A supermarket trip may soon look different, thanks to electronic shelf labels

Dynamic / Surge Pricing Debate

  • Many worry ESLs will enable “surge pricing” (e.g., higher prices for water or ice cream on hot days), seen as exploitative, especially for essentials.
  • Some defend demand-based pricing as standard economics that helps allocate scarce goods and prevent shortages.
  • Others counter that it doesn’t increase supply, just shifts goods to those with more money and raises profits on the same inventory.

Fairness, Trust, and Morality

  • Several comments distinguish small vendors (e.g., umbrella sellers or flea-market stalls) from large chains, arguing the latter’s use of dynamic pricing feels more immoral due to scale and market power.
  • There’s concern that opportunistic price hikes erode trust and foster antagonistic behavior (returns abuse, chargebacks, even theft).
  • Some suggest competitive markets would push back: a retailer could undercut surge prices to win goodwill and loyalty.

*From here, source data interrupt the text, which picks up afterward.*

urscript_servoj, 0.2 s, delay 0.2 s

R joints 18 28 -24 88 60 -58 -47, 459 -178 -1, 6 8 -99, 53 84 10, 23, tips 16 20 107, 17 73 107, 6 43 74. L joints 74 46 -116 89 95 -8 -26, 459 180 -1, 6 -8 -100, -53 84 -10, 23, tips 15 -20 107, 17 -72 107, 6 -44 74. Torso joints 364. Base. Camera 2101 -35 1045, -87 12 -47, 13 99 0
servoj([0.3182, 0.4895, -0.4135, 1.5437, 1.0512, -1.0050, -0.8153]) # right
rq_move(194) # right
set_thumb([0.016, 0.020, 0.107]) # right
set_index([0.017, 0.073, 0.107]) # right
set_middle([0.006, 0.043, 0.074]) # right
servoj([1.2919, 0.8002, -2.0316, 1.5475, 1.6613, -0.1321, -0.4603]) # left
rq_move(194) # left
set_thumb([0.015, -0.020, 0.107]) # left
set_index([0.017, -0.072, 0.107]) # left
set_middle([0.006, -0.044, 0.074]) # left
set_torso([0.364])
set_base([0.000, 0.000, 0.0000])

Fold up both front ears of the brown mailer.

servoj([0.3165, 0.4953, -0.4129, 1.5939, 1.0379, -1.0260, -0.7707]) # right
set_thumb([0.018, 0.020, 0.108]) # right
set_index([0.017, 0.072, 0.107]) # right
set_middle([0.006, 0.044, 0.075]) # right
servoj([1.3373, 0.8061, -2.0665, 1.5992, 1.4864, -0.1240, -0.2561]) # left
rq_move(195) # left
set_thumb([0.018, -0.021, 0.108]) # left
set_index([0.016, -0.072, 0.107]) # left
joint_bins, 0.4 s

Personalized / Discriminatory Pricing

  • Strong fear that ESLs plus tracking (phones, Bluetooth, gait analysis) will lead to individualized pricing based on perceived wealth.
  • Existing loyalty programs and geo-based pricing are cited as early forms of price discrimination; some note the possibility of “capturing consumer surplus.”
  • Others argue competition and razor-thin grocery margins limit how far this can go.

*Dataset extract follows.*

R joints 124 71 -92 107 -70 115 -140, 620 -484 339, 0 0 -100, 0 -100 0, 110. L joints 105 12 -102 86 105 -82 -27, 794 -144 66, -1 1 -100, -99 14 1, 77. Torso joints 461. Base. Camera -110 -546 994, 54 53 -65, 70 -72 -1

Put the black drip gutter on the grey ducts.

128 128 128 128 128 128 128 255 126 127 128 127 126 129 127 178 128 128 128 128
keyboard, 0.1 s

Legal and Consumer Protection Issues

  • Big concern: prices changing between shelf and checkout. Many note laws requiring the shelf price to be honored, or at least constraining how often prices can change.
  • Proposals include: limiting automatic price changes per day, grace periods where the lowest recent price must be charged, or mandating that in-day changes can only go down.
  • Some highlight weak or uneven enforcement of pricing laws (missing tags, mismatched sale prices).

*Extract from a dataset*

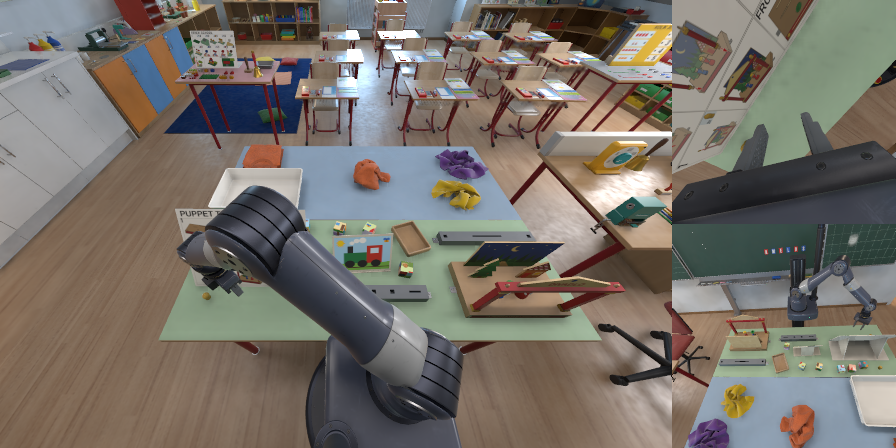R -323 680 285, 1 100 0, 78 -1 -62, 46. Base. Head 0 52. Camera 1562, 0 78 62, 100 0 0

Operational Reality and International Experience

  • Multiple commenters from Europe and New Zealand say ESLs are already common and generally used for overnight updates and markdowns near expiry, not high-frequency dynamic pricing.
  • Some think US lag is mostly inertia, not technical barriers.

Potential Benefits and Other Uses

  • Benefits cited: reduced labor and errors in changing paper tags; easier markdowns; better handling of expiring goods.
  • ESLs could support richer product information via scanning, though skeptics say UPCs already allow this without new hardware.
  • Hobbyists mention reusing second-hand labels with open-source projects.